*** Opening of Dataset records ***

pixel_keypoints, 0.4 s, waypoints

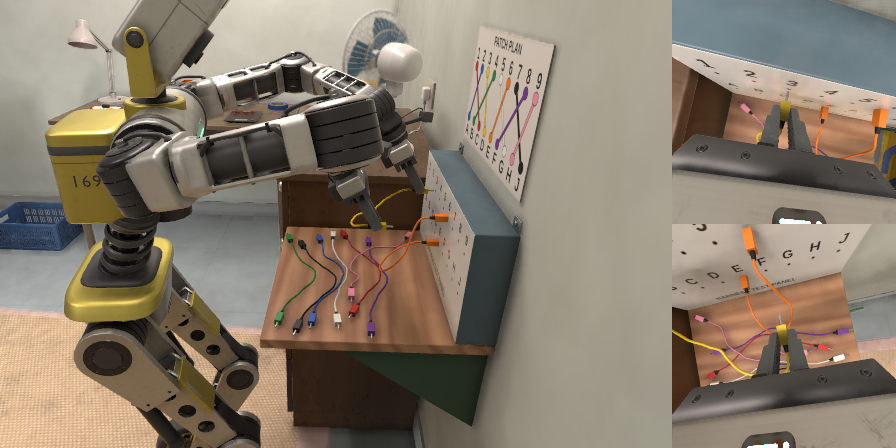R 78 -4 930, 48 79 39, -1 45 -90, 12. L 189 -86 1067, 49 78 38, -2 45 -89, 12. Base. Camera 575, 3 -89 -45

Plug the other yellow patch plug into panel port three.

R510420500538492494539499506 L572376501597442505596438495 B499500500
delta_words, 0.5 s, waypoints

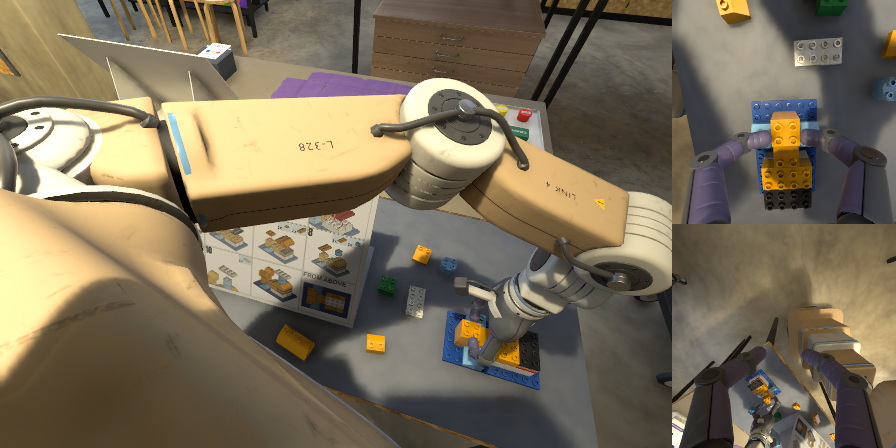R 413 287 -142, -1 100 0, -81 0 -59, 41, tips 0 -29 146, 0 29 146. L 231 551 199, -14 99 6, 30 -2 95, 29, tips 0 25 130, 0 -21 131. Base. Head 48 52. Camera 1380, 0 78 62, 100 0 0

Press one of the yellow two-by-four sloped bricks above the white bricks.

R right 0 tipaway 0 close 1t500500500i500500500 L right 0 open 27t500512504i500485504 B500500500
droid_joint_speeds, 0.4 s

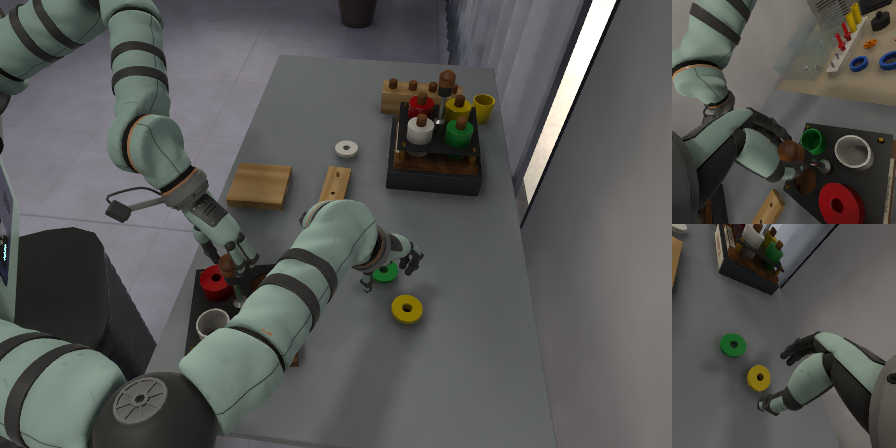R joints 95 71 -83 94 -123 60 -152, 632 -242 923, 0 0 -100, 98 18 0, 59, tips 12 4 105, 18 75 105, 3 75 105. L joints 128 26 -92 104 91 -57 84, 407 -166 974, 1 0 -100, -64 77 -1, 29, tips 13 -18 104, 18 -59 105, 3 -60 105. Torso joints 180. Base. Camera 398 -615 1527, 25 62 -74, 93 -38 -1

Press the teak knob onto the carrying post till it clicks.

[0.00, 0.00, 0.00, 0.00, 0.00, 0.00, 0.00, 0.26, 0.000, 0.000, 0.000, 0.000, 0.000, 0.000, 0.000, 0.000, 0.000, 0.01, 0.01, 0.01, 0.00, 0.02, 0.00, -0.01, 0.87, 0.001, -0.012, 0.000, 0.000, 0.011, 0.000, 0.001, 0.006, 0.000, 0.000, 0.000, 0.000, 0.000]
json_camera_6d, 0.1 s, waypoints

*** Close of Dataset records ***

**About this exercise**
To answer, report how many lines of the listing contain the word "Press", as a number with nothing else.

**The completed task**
2